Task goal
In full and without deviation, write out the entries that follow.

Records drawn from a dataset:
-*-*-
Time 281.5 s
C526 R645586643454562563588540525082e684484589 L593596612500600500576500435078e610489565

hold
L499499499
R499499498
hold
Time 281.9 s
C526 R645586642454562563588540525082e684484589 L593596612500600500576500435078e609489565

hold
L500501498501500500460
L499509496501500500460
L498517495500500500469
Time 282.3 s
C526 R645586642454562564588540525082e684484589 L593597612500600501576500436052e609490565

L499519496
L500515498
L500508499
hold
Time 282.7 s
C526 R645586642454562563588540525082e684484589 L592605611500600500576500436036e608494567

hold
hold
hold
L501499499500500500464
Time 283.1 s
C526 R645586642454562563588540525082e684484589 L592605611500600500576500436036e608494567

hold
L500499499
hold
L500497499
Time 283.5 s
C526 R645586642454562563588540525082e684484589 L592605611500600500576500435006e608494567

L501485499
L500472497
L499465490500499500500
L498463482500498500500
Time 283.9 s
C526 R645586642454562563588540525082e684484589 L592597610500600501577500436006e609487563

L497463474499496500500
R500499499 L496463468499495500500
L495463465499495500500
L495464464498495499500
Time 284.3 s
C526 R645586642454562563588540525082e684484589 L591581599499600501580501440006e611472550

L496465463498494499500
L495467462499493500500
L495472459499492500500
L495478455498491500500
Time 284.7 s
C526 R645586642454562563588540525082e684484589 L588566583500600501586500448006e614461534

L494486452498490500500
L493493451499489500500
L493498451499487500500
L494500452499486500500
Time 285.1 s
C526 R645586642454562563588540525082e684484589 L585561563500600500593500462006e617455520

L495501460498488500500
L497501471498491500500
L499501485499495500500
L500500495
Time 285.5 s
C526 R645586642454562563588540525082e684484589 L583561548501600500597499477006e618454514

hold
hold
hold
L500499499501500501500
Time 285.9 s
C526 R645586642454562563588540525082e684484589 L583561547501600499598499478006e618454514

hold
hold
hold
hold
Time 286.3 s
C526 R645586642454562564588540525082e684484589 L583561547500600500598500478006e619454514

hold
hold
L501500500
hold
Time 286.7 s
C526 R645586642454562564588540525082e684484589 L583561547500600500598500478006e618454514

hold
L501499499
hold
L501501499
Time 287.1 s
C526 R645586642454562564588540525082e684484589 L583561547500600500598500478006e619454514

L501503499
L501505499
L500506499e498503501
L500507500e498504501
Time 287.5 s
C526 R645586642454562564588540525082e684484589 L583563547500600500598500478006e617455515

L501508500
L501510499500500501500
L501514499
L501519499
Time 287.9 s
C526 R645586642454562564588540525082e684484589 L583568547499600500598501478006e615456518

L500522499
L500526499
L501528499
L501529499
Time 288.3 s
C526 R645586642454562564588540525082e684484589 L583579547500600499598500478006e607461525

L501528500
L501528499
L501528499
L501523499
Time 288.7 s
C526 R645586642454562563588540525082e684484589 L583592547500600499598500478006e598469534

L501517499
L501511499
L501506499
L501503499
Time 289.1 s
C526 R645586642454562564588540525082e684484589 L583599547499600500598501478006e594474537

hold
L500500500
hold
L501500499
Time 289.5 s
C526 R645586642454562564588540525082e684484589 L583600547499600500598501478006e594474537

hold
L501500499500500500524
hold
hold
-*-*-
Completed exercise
Time 281.5 s
C526 R645586643454562563588540525082e684484589 L593596612500600500576500435078e610489565

hold
L499499499
R499499498
hold
Time 281.9 s
C526 R645586642454562563588540525082e684484589 L593596612500600500576500435078e609489565

hold
L500501498501500500460
L499509496501500500460
L498517495500500500469
Time 282.3 s
C526 R645586642454562564588540525082e684484589 L593597612500600501576500436052e609490565

L499519496
L500515498
L500508499
hold
Time 282.7 s
C526 R645586642454562563588540525082e684484589 L592605611500600500576500436036e608494567

hold
hold
hold
L501499499500500500464
Time 283.1 s
C526 R645586642454562563588540525082e684484589 L592605611500600500576500436036e608494567

hold
L500499499
hold
L500497499
Time 283.5 s
C526 R645586642454562563588540525082e684484589 L592605611500600500576500435006e608494567

L501485499
L500472497
L499465490500499500500
L498463482500498500500
Time 283.9 s
C526 R645586642454562563588540525082e684484589 L592597610500600501577500436006e609487563

L497463474499496500500
R500499499 L496463468499495500500
L495463465499495500500
L495464464498495499500
Time 284.3 s
C526 R645586642454562563588540525082e684484589 L591581599499600501580501440006e611472550

L496465463498494499500
L495467462499493500500
L495472459499492500500
L495478455498491500500
Time 284.7 s
C526 R645586642454562563588540525082e684484589 L588566583500600501586500448006e614461534

L494486452498490500500
L493493451499489500500
L493498451499487500500
L494500452499486500500
Time 285.1 s
C526 R645586642454562563588540525082e684484589 L585561563500600500593500462006e617455520

L495501460498488500500
L497501471498491500500
L499501485499495500500
L500500495
Time 285.5 s
C526 R645586642454562563588540525082e684484589 L583561548501600500597499477006e618454514

hold
hold
hold
L500499499501500501500
Time 285.9 s
C526 R645586642454562563588540525082e684484589 L583561547501600499598499478006e618454514

hold
hold
hold
hold
Time 286.3 s
C526 R645586642454562564588540525082e684484589 L583561547500600500598500478006e619454514

hold
hold
L501500500
hold
Time 286.7 s
C526 R645586642454562564588540525082e684484589 L583561547500600500598500478006e618454514

hold
L501499499
hold
L501501499
Time 287.1 s
C526 R645586642454562564588540525082e684484589 L583561547500600500598500478006e619454514

L501503499
L501505499
L500506499e498503501
L500507500e498504501
Time 287.5 s
C526 R645586642454562564588540525082e684484589 L583563547500600500598500478006e617455515

L501508500
L501510499500500501500
L501514499
L501519499
Time 287.9 s
C526 R645586642454562564588540525082e684484589 L583568547499600500598501478006e615456518

L500522499
L500526499
L501528499
L501529499
Time 288.3 s
C526 R645586642454562564588540525082e684484589 L583579547500600499598500478006e607461525

L501528500
L501528499
L501528499
L501523499
Time 288.7 s
C526 R645586642454562563588540525082e684484589 L583592547500600499598500478006e598469534

L501517499
L501511499
L501506499
L501503499
Time 289.1 s
C526 R645586642454562564588540525082e684484589 L583599547499600500598501478006e594474537

hold
L500500500
hold
L501500499
Time 289.5 s
C526 R645586642454562564588540525082e684484589 L583600547499600500598501478006e594474537

hold
L501500499500500500524
hold
hold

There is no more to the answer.